Yet another advantage of the invention is that an inertia-actuated locking device is provided that has an efficiently packaged construction for use in small space applications.

Still another advantage of the invention is that an inertia-actuated locking device is provided that can be easily installed in conventional latch assemblies without significant modifications therein and thus decreases the vehicle production costs.

Other advantages of the present invention will become apparent upon considering the following detailed description and appended claims, and upon reference to the accompanying drawings.

BRIEF DESCRIPTION OF THE DRAWINGS

For a more complete understanding of this invention, reference should now be made to the embodiments illustrated in greater detail in the accompanying drawings and described below by way of the examples of the invention:

FIG. 1 is a perspective view of an improved latch assembly with an inertia-actuated locking device, according to one advantageous embodiment of the claimed invention.

FIG. 2 is a cross-sectional view of the locking device shown in FIG. 1, as taken along line 2-2, illustrating the locking device in a first unlocked position.
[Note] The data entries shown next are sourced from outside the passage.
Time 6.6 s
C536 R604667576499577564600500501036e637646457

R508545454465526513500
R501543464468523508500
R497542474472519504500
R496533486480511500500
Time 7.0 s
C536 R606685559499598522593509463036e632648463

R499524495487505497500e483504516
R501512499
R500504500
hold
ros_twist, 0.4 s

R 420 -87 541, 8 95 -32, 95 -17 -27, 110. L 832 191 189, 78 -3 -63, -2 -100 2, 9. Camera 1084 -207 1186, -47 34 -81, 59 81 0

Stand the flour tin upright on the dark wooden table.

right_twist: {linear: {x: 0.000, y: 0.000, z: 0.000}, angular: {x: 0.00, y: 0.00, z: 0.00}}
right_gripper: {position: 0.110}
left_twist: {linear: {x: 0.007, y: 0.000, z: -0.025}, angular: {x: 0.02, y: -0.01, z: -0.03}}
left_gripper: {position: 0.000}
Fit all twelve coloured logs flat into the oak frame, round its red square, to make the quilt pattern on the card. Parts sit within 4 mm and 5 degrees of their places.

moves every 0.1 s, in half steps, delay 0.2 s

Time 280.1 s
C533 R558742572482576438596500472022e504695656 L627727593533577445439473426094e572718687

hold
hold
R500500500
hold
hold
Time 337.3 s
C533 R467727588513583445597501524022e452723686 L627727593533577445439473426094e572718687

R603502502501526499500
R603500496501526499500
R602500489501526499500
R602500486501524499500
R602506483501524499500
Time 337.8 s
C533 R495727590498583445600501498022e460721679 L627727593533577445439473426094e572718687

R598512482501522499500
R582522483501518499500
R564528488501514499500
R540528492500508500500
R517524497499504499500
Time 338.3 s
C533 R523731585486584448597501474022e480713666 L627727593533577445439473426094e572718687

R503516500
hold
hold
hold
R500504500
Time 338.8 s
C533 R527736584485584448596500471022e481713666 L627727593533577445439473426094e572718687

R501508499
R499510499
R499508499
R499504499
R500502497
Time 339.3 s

FIG. 3 is a cross-sectional view of the locking device shown in FIG. 1, as taken along line 2-2, illustrating the locking device in a second unlocked position.

FIG. 4 is a cross-sectional view of the locking device shown in FIG. 1, as taken along line 2-2, illustrating the locking device in a locked position.

FIG. 5A is a side plan view of the detent lever for the locking device shown in FIGS. 2 through 4.

FIG. 5B is a bottom plan view of the locking lever for the locking device shown in FIG. 5A.

FIG. 5C is a front plan view of the locking lever for the locking device shown in FIG. 5A.

FIG. 6 is a cross-sectional view of the locking device in FIG. 1, according to an alternate embodiment of the invention.

FIG. 7 is a cross-sectional view of the locking device shown in FIG. 1, according to yet another alternate embodiment of the invention.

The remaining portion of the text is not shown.